The updated grammar for filter expressions:
bracket-specifier = "[" (number / "*") "]" / "[]"
bracket-specifier =/ "[?" list-filter-expression "]"
list-filter-expression = expression comparator expression
comparator = "<" / "<=" / "==" / ">=" / ">" / "!="
expression =/ literal
literal = "`" json-value "`"
literal =/ "`" 1*(unescaped-literal / escaped-literal) "`"
unescaped-literal = %x20-21 / ; space !
%x23-5A / ; # - [
%x5D-5F / ; ] ^ _
%x61-7A ; a-z
%x7C-10FFFF ; |}~ ...
escaped-literal = escaped-char / (escape %x60)

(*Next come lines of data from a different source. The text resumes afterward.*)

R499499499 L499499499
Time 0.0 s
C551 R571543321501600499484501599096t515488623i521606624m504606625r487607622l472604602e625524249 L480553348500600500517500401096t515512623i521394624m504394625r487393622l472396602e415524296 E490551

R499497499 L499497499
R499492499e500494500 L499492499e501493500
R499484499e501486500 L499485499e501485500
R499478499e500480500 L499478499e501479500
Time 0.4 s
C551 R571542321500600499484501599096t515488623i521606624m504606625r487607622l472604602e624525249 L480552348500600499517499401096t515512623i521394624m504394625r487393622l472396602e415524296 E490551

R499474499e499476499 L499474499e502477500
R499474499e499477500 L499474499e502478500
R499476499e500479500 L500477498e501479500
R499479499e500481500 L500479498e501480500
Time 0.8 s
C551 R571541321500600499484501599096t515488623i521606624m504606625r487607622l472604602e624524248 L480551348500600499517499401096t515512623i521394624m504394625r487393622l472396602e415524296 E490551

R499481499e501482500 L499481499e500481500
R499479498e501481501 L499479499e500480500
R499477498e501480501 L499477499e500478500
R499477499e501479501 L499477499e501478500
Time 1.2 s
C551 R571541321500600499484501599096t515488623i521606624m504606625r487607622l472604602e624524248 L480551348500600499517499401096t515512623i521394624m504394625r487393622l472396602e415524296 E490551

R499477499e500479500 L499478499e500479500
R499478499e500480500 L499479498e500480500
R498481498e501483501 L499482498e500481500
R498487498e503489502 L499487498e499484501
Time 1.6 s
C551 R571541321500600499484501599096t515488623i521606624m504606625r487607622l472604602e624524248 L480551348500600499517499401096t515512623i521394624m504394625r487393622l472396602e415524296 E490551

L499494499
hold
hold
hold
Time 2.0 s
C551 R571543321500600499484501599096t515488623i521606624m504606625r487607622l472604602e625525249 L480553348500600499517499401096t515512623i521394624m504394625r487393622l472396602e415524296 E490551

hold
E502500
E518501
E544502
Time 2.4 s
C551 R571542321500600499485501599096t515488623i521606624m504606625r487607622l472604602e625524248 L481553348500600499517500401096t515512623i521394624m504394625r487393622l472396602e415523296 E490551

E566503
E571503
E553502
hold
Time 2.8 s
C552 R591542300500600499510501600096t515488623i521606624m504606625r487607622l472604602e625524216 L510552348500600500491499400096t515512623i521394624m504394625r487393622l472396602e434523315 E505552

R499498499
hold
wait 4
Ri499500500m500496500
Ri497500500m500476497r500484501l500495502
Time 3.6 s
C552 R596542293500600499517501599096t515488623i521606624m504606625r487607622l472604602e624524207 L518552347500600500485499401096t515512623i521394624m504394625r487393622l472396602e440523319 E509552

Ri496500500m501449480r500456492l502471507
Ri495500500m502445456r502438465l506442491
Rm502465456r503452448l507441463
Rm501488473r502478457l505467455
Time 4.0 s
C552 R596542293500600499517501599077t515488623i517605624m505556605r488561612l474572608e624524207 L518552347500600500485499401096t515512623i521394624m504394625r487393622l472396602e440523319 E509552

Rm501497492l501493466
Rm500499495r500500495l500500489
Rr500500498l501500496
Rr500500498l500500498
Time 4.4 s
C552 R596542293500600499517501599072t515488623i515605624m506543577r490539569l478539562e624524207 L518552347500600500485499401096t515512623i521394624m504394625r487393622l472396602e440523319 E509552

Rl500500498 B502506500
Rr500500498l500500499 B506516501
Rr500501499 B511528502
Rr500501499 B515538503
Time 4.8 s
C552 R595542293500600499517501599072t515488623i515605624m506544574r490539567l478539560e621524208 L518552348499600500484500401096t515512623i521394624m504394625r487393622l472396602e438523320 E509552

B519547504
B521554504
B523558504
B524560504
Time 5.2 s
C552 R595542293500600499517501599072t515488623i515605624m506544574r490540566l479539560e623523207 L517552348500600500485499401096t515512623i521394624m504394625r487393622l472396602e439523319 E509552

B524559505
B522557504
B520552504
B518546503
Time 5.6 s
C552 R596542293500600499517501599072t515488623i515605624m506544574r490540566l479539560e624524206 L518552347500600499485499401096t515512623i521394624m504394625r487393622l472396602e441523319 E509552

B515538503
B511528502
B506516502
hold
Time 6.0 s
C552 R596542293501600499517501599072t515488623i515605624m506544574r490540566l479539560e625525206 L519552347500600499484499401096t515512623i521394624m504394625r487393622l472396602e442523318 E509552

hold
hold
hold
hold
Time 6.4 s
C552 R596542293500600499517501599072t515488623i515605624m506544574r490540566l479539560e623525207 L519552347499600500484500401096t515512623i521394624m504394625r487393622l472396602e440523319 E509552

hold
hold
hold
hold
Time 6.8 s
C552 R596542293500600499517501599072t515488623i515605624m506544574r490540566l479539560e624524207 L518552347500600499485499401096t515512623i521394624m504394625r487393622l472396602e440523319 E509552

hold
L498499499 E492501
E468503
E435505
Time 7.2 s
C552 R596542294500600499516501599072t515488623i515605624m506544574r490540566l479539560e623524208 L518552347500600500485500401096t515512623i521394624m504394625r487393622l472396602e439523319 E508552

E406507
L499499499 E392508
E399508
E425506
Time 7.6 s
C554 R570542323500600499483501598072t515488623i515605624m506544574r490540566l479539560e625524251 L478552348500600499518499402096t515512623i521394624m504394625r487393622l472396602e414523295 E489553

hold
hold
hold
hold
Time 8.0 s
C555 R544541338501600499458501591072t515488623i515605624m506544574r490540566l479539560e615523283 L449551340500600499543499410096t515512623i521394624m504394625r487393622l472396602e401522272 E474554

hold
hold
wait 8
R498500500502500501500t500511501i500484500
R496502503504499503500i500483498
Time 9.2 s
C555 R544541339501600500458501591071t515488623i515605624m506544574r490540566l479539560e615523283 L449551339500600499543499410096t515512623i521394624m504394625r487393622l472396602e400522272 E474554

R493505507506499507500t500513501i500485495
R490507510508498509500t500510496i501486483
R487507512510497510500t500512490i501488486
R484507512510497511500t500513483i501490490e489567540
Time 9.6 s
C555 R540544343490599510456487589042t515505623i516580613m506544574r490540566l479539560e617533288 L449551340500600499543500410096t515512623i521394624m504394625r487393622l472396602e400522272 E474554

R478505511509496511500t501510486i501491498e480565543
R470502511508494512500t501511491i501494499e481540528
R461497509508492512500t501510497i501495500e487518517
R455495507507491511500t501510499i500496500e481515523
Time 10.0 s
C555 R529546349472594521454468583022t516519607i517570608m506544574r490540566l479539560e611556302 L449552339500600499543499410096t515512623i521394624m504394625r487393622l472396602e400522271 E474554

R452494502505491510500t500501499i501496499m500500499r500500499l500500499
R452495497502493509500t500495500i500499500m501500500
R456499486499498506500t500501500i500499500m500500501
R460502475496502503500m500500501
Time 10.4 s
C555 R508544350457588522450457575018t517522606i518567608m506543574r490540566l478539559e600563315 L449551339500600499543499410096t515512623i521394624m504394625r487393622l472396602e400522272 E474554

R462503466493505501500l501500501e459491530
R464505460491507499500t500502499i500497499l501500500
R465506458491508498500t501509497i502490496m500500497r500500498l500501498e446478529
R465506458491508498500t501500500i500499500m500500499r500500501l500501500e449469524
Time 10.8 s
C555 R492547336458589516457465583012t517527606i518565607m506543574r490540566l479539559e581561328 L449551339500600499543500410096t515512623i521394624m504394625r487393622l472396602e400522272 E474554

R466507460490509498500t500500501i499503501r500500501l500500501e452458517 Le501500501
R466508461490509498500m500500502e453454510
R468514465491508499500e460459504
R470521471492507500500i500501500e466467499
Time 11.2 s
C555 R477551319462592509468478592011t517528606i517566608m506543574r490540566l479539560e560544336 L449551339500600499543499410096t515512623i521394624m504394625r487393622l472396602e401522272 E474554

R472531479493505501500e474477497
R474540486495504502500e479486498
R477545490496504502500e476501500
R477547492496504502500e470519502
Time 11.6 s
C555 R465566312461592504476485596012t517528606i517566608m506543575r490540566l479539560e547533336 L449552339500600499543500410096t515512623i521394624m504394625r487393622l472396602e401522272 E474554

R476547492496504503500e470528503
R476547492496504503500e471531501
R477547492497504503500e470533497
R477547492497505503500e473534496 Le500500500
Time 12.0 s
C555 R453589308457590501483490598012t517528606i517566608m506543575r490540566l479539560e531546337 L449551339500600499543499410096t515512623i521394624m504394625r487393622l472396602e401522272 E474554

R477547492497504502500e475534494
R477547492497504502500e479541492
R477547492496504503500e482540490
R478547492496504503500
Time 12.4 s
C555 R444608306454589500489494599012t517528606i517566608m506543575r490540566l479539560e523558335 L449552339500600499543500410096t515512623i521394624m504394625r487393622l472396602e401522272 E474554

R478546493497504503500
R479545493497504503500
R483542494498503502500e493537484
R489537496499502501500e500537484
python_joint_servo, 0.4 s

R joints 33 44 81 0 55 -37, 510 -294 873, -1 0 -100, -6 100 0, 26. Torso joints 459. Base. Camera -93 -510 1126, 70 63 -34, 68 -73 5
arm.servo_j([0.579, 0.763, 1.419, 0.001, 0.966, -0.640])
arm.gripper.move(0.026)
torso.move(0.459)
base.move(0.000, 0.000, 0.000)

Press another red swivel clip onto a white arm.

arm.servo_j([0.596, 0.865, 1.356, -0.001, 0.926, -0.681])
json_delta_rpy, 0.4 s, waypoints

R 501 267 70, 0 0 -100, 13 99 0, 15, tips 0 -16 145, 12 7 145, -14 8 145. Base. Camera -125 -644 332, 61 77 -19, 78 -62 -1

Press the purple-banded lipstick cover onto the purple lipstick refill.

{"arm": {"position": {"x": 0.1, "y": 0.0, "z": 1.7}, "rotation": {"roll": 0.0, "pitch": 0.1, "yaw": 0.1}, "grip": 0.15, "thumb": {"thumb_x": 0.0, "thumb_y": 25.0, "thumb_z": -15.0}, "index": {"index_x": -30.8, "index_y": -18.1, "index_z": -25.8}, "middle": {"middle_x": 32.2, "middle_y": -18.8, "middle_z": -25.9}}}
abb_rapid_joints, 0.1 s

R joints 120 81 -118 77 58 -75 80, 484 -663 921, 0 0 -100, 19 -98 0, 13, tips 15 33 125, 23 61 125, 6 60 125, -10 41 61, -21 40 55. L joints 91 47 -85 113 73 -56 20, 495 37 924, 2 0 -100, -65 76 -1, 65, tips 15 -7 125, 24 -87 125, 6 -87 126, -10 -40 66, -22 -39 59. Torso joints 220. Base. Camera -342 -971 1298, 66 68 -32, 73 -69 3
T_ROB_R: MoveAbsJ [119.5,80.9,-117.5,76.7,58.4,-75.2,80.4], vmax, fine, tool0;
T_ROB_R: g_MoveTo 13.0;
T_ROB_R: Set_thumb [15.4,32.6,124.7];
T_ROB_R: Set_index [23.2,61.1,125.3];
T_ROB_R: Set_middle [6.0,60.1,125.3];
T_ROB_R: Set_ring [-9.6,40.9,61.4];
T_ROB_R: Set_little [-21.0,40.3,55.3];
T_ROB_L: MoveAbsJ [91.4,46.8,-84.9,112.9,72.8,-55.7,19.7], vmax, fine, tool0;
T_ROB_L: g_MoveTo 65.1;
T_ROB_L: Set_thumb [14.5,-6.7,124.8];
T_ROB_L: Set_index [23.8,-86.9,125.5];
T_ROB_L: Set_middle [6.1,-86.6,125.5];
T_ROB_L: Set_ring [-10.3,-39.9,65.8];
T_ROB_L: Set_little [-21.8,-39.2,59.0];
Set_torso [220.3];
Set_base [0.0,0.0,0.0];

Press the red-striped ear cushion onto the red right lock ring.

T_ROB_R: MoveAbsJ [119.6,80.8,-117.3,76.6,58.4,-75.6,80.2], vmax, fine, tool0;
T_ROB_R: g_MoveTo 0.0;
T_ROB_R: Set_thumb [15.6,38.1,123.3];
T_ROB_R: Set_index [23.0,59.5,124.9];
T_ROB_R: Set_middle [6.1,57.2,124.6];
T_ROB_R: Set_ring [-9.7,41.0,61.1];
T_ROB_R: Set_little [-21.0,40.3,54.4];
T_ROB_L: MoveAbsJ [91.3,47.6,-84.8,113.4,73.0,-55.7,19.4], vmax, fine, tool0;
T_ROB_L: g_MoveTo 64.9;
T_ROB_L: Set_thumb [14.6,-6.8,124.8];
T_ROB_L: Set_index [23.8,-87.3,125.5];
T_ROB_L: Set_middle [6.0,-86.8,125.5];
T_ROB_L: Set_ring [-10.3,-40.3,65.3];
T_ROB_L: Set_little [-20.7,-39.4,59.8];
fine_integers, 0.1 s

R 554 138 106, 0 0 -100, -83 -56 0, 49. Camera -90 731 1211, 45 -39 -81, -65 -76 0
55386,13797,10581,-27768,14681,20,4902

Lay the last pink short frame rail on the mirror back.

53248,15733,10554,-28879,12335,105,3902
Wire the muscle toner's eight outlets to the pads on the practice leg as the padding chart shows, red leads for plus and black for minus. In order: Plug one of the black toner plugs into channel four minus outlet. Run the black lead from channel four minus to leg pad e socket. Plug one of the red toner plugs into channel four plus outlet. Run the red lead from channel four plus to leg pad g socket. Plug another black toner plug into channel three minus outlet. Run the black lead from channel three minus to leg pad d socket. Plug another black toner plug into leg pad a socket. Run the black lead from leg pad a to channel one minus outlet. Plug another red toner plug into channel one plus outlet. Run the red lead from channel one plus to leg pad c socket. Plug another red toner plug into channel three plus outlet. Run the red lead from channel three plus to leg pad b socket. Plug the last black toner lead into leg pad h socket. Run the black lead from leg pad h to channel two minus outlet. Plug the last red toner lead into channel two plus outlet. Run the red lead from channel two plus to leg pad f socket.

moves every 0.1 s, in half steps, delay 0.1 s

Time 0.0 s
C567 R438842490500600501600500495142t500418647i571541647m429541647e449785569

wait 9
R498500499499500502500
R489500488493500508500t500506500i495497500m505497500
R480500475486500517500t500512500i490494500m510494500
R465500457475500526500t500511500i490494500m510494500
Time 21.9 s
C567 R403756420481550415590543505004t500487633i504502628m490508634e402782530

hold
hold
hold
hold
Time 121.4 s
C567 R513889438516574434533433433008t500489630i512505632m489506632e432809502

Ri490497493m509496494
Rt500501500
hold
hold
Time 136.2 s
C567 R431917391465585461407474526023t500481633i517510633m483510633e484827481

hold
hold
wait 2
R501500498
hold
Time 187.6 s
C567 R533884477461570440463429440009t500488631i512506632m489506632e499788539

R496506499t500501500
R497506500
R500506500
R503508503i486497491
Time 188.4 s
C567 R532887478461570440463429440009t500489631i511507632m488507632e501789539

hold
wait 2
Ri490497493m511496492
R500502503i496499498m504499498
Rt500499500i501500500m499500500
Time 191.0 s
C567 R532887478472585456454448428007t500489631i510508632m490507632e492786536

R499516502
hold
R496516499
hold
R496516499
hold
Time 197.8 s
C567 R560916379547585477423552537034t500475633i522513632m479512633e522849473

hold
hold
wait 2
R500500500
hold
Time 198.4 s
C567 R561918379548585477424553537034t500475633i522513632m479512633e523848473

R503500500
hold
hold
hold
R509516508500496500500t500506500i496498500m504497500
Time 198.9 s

The json-value rule is any valid json value. While it's recommended that implementations use an existing JSON parser to parse the json-value, the grammar is added below for completeness:
json-value = "false" / "null" / "true" / json-object / json-array /
json-number / json-quoted-string
json-quoted-string = %x22 1*(unescaped-literal / escaped-literal) %x22
begin-array = ws %x5B ws ; [ left square bracket
begin-object = ws %x7B ws ; { left curly bracket
end-array = ws %x5D ws ; ] right square bracket
end-object = ws %x7D ws ; } right curly bracket
name-separator = ws %x3A ws ; : colon
value-separator = ws %x2C ws ; , comma
ws = *(%x20 / ; Space
%x09 / ; Horizontal tab
%x0A / ; Line feed or New line
%x0D ; Carriage return
)
json-object = begin-object [ member *( value-separator member ) ] end-object
member = quoted-string name-separator json-value
json-array = begin-array [ json-value *( value-separator json-value ) ] end-array
json-number = [ minus ] int [ frac ] [ exp ]
decimal-point = %x2E ; .
digit1-9 = %x31-39 ; 1-9
e = %x65 / %x45 ; e E
exp = e [ minus / plus ] 1*DIGIT
frac = decimal-point 1*DIGIT
int = zero / ( digit1-9 *DIGIT )
minus = %x2D ; -
plus = %x2B ; +
zero = %x30 ; 0
The following operations are supported:
The behavior of each operation is dependent on the type of each evaluated expression.
The comparison semantics for each operator are defined below based on the corresponding JSON type:
For string/number/true/false/null types, equality is an exact match. A string is equal to another string if they they have the exact sequence of code points. The literal values true/false/null are only equal to their own literal values. Two JSON objects are equal if they have the same set of keys (for each key in the first JSON object there exists a key with equal value in the second JSON object). Two JSON arrays are equal if they have equal elements in the same order (given two arrays x and y, for each i in x, x[i] == y[i]).
Ordering operators >, >=, <, <= are only valid for numbers. Evaluating any other type with a comparison operator will yield a null value, which will result in the element being excluded from the result list. For example, given:
search('foo[?a<b]', {"foo": [{"a": "char", "b": "char"},
{"a": 2, "b": 1},
{"a": 1, "b": 2}]})
The three elements in the foo list are evaluated against a < b. The first element resolves to the comparison "char" < "bar", and because these types are string, the expression results in null, so the first element is not included in the result list. The second element resolves to 2 < 1, which is false, so the second element is excluded from the result list. The third expression resolves to 1 < 2 which evalutes to true, so the third element is included in the list. The final result of that expression is [{"a": 1, "b": 2}].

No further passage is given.